Net income attributable to Regal Beloit Corporation for the first quarter 2011 was $38.8 million, a
2.9% increase compared to $37.8 million for the first quarter 2010. Fully diluted earnings per
share for the first quarter 2011 were $0.99 compared to $0.98 for the first quarter 2010.
Net cash provided by operating activities was $56.2 million for the first quarter 2011, an increase
of 26.7% compared to the first quarter 2010. Capital expenditures were $27.7 million which
included the purchase of our factory in Faridabad, India which was previously leased. Cash and
investments totaled $259.5 million at April 2, 2011, an increase of $28.6 million from January 1,
2011.
Looking back on the quarter we are encouraged by the strength in our sales growth but are
disappointed with our margin performance which was negatively impacted by commodity inflation,
continued Mr. Gliebe. As we look forward to the second quarter we are expecting to see the
normal seasonal improvement in our HVAC sales which can be impacted by the weather. Steel input
costs will be a significant headwind and copper costs remain at elevated levels. We anticipate
starting to realize the benefit of previously announced price increases and seeing improved
contributions from our 2010 acquisitions. Accordingly, we are projecting second quarter diluted
earnings per share of $1.22 to $1.28 per share. Our guidance for the second quarter includes
similar levels of acquisition related expense, but does not include the impact of closing on the
acquisition of the A.O. Smith motor business.

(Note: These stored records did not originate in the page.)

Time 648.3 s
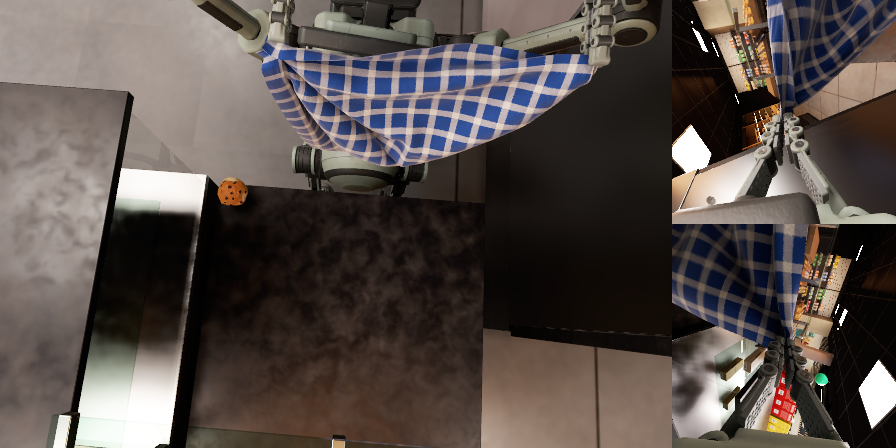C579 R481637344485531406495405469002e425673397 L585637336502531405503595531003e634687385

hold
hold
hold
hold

Regal Beloit will hold a conference call pertaining to this news release at 9:00 AM CDT (10:00 AM
EDT) on Tuesday, May 3, 2011. To listen to the call and view the presentation slides via the
internet, please go to http://www.regalbeloit.com/ or at:
http://www.videonewswire.com/event.asp?id=78815. Individuals who would like to participate
by phone should dial 800-860-2442, referencing Regal Beloit. International callers should dial
412-858-4600, referencing Regal Beloit.
A telephone replay of the call will be available through May 11, 2011 at 877-344-7529, conference
ID 450370. International callers should call 412-317-0088 using the same conference ID. A webcast
replay will be available until August 3, 2011 and can be accessed at
http://www.regalbeloit.com/rbceventspresentations.htm or at
http://www.videonewswire.com/event.asp?id=78815.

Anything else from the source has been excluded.